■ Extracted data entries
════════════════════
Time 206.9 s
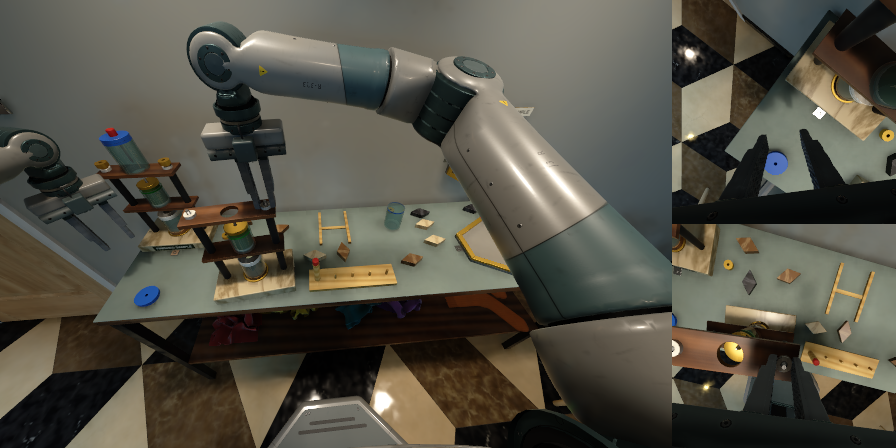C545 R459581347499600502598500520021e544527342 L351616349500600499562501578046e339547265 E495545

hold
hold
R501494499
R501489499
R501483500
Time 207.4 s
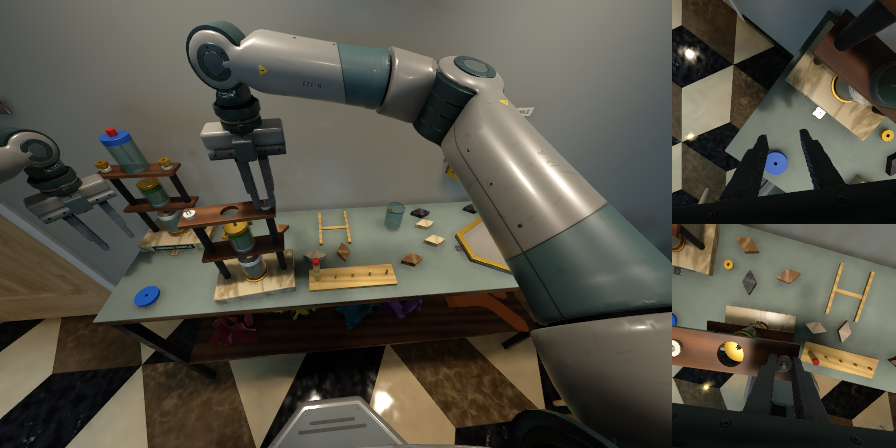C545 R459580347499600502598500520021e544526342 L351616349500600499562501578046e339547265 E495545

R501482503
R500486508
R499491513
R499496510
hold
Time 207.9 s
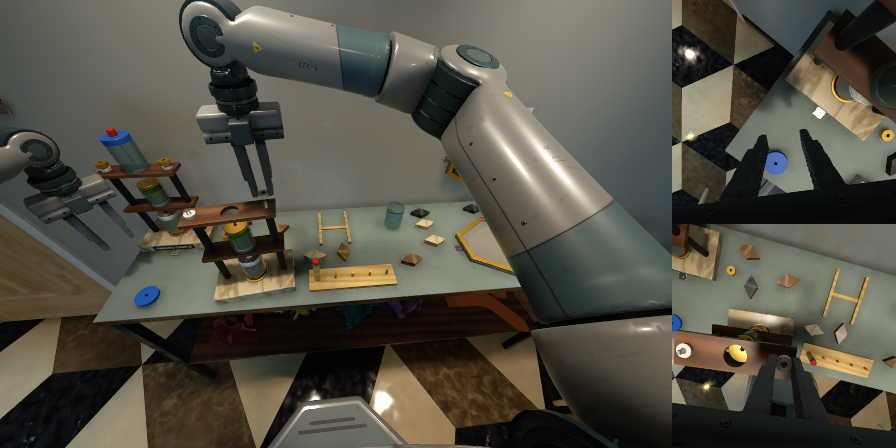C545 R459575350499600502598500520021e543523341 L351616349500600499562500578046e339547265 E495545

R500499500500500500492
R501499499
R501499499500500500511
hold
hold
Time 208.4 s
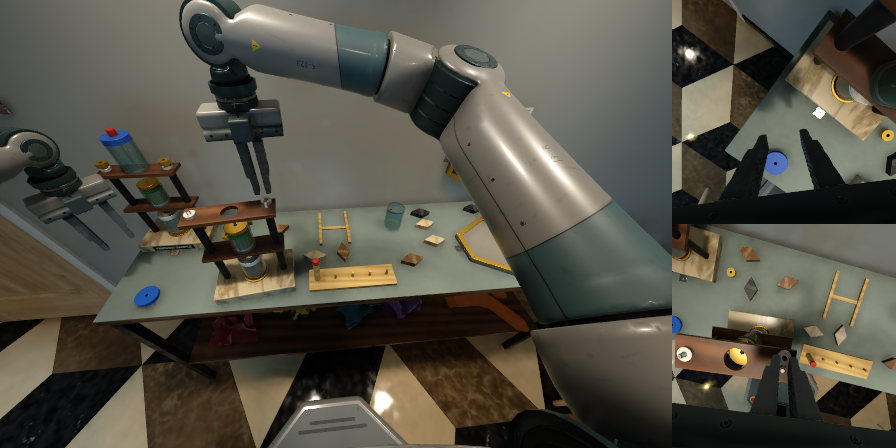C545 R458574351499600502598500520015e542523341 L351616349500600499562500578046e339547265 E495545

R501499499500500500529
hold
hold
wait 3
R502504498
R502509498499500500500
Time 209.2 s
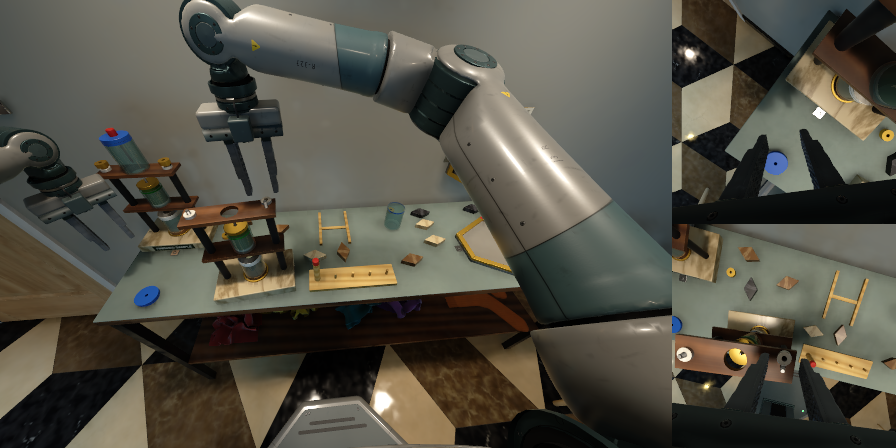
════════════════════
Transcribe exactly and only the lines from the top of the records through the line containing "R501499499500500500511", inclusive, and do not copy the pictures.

Time 206.9 s
C545 R459581347499600502598500520021e544527342 L351616349500600499562501578046e339547265 E495545

hold
hold
R501494499
R501489499
R501483500
Time 207.4 s
C545 R459580347499600502598500520021e544526342 L351616349500600499562501578046e339547265 E495545

R501482503
R500486508
R499491513
R499496510
hold
Time 207.9 s
C545 R459575350499600502598500520021e543523341 L351616349500600499562500578046e339547265 E495545

R500499500500500500492
R501499499
R501499499500500500511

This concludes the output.